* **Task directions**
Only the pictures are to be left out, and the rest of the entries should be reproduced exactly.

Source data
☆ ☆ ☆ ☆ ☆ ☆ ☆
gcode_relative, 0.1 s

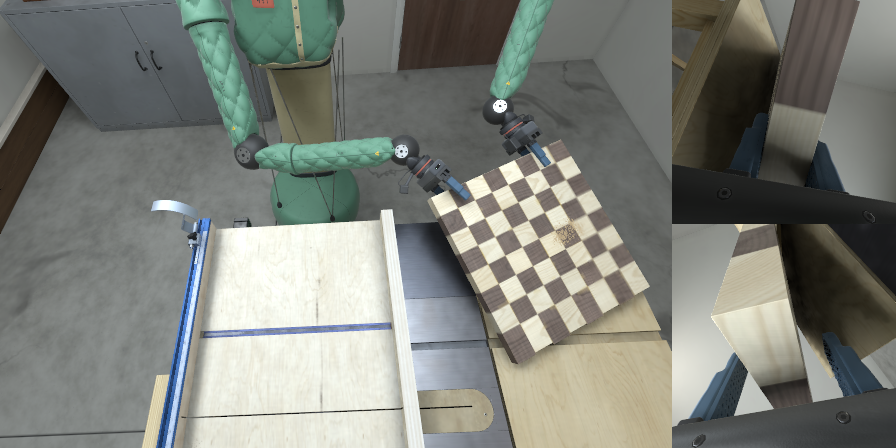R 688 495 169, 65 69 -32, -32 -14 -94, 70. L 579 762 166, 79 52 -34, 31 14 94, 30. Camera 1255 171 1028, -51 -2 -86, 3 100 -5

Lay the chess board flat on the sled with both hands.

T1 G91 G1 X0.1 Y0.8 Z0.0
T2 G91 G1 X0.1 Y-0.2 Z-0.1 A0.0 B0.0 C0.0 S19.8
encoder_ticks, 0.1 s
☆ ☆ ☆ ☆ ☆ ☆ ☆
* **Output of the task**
gcode_relative, 0.1 s

R 688 495 169, 65 69 -32, -32 -14 -94, 70. L 579 762 166, 79 52 -34, 31 14 94, 30. Camera 1255 171 1028, -51 -2 -86, 3 100 -5

Lay the chess board flat on the sled with both hands.

T1 G91 G1 X0.1 Y0.8 Z0.0
T2 G91 G1 X0.1 Y-0.2 Z-0.1 A0.0 B0.0 C0.0 S19.8
encoder_ticks, 0.1 s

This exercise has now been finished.